According to the AAR, during the week town crews found two "major" leaks on West Fourth Street near the North Fork of the Gunnison River. One, the result of cracked pipes beneath a fire hydrant, was leaking an estimated 50,000 gallons per day. The other leak, said Loberg, was in an abandoned one-inch service line. "It was running probably 400 gallons a minute," said Loberg. "It was a big leak."

Per the AAR, the leaks were "not immediately noticeable," due to water from both leaks flowing underground and directly into the river. Public works repaired the leaks and began re-pressurizing the system. Service to most taps was restored, and on Friday, Feb. 22, the state's boil order was lifted.

But that wasn't the end of it. Between Feb. 23-25, according to the AAR, "volume continued to drop" in the 2MG tank and water supply from the springs failed to keep pace with demand. On Feb. 26, Knight ordered water service to all private out-of-town water companies, excluding those on Pitkin and Bone mesas, Paonia Care & Rehabilitation Center, Creek Vista Senior Apartments, shut off. The public was informed via social media and other means, and those with water service were advised to conserve water. Knight said the decision was a difficult one made in order to "maintain pressure at schools and restaurants and prevent another system-wide boil order."

On Wednesday, Feb. 27, according to the AAR, Delta County commissioners declared a county emergency and activated the county's Emergency Operations Center. Additional staff was brought in to assist the town with the response. On Tuesday, March 28, Colorado Gov. Jared Polis verbally declared an emergency, activating the Level 3 Southwest Incident Management Team (SWIMT). As part of the response effort, the Colorado Department of Public Health and Environment sent experts to inspect the springs at the base of Lamborn Mesa and assist the town in returning flows to the tank to their normal levels. On March 1, the state issued a boil water advisory for the zones without water, "due to water being shut off" on Feb. 26, with notice to go out as the zones were re-pressurized.

With assistance from the City of Westminster, which brought in sophisticated leak detection equipment, and the City of Montrose, another large leak was located beneath Paonia Elementary School after the school reported a loss of water pressure, and the leak, estimated at 100,000 gallons per day, was repaired. At that point, said Loberg, raw water supply began to outpace demand and the 2MG tank began filling. Mt. Lamborn Ranch also allowed the town to tap into raw water from Roeber Reservoir, adding an additional 300 gallons per minute to the system.
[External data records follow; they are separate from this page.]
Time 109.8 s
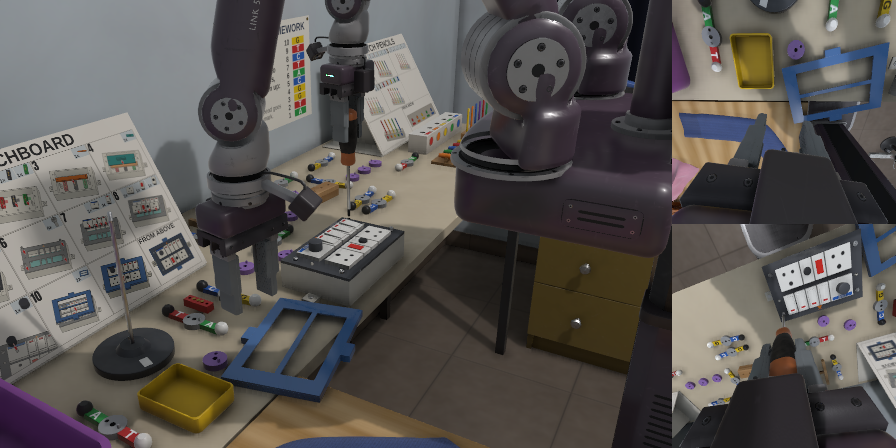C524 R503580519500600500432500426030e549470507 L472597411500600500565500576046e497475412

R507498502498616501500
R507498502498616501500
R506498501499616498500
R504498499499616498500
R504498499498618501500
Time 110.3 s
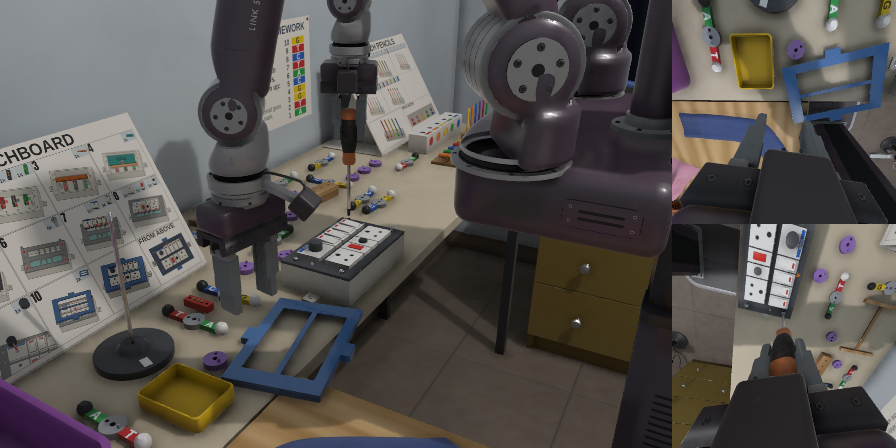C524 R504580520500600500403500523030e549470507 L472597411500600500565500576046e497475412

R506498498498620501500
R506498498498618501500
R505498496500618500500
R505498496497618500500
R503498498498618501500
On Monday, March 4, re-pressurization of the remaining zones began. Over the course of March 5-6, service was restored to all zones, and on March 8, the CDPHE lifted the boil order.

The town is already studying the AAR and implementing actions to further reduce the possibility of another water crisis. Loberg said his crew is installing master meters and locating dead-end lines that are still connected to the main system. They're also working toward long-term plans that include mapping and GPS of the entire water system, and putting a better emergency response system in place.
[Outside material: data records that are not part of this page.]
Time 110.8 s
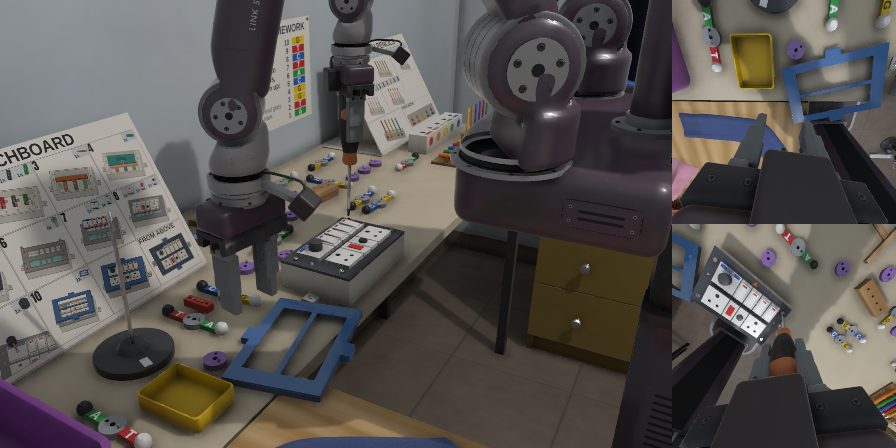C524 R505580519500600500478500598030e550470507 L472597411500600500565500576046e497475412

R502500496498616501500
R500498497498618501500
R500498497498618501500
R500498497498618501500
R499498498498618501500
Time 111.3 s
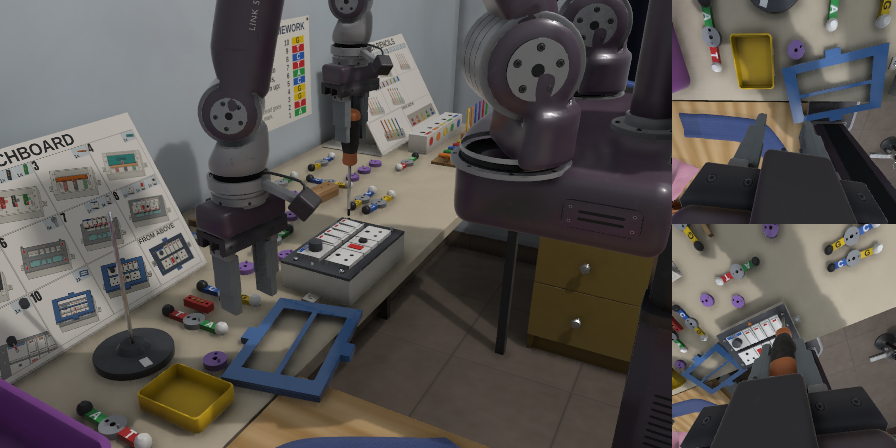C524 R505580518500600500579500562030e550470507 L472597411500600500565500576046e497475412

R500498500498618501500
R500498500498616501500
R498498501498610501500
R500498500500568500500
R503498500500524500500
They're also looking to put the events behind them. MaryAnn Nason, communications and special projects unit manager, said in an email that while "water line breaks in the winter are not unusual for any water system," the "number of breaks, along with the geographic spread of the (town), made it difficult to catch and fix (leaks) quickly, which ultimately contributed to the scope and magnitude of the event."
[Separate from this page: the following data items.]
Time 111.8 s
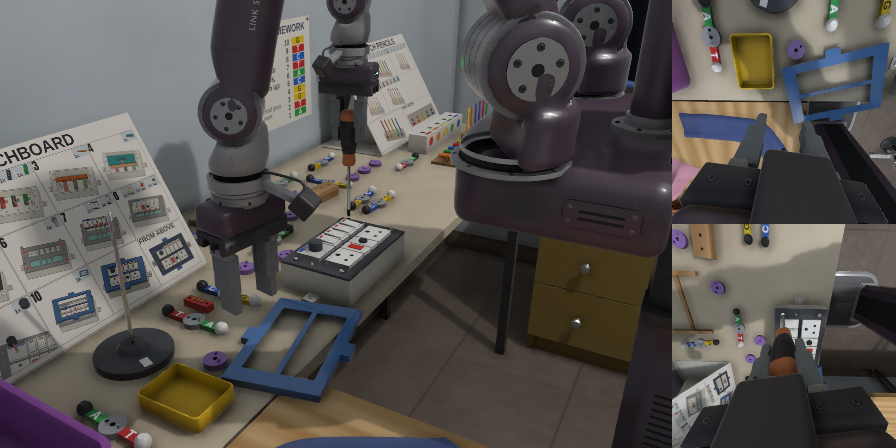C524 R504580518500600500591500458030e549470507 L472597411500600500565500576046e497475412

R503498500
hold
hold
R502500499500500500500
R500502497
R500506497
"It was a really bizarre scenario to have three big leaks that never surfaced," said Loberg. Looking back, he said, "I don't think there was anything I could have done" to change the outcome. The leaks were both large and undetectable without special equipment. "You just don't see that." In the end, he said, "The only thing that I know I would have done different now, I would have called leak detectors in earlier."